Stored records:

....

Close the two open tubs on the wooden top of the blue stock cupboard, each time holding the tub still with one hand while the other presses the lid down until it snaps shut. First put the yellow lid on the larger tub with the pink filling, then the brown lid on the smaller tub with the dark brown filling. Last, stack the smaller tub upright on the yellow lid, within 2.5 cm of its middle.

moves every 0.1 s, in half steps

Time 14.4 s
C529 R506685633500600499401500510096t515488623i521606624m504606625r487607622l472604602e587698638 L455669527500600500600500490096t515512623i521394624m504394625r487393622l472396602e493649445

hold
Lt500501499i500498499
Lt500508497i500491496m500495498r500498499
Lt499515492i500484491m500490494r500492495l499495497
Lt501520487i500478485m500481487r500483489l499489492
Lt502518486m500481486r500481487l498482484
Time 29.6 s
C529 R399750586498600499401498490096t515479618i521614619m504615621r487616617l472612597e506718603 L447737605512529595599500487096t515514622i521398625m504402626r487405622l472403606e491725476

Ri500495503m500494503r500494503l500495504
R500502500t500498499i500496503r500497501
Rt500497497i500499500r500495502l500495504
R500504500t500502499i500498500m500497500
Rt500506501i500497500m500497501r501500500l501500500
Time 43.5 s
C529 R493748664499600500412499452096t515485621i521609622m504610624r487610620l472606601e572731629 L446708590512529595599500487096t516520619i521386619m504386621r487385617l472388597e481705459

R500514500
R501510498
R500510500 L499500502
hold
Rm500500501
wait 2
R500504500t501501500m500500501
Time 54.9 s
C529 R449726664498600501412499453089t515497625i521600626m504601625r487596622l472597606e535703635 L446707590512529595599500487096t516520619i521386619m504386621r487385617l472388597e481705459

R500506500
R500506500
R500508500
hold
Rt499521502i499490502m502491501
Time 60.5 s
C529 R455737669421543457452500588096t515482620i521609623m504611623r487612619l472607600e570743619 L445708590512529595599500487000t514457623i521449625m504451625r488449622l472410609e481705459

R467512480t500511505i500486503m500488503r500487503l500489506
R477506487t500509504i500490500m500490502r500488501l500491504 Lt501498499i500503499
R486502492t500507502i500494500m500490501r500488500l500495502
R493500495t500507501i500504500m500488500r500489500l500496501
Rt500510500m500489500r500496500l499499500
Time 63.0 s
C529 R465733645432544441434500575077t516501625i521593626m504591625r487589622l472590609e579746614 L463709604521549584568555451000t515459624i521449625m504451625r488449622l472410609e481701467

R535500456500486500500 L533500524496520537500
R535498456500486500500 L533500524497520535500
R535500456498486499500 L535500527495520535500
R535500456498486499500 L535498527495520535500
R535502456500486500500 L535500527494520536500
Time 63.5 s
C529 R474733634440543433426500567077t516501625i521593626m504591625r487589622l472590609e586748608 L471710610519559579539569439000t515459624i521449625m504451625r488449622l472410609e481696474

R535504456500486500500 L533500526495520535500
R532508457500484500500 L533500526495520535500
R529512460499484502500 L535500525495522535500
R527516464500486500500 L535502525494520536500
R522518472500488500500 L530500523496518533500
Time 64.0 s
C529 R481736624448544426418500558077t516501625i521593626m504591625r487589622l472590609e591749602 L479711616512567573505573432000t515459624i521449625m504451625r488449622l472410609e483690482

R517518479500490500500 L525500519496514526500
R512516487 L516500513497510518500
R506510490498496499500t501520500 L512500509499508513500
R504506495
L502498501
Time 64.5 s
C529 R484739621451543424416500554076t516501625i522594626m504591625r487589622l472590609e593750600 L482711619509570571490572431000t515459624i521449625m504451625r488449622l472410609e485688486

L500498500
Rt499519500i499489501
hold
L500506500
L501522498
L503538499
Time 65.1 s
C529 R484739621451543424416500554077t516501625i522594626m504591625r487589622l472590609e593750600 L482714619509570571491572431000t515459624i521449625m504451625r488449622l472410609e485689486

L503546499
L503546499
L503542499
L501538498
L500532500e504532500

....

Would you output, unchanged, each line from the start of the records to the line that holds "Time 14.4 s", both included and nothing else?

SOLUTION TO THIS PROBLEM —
Close the two open tubs on the wooden top of the blue stock cupboard, each time holding the tub still with one hand while the other presses the lid down until it snaps shut. First put the yellow lid on the larger tub with the pink filling, then the brown lid on the smaller tub with the dark brown filling. Last, stack the smaller tub upright on the yellow lid, within 2.5 cm of its middle.

moves every 0.1 s, in half steps

Time 14.4 s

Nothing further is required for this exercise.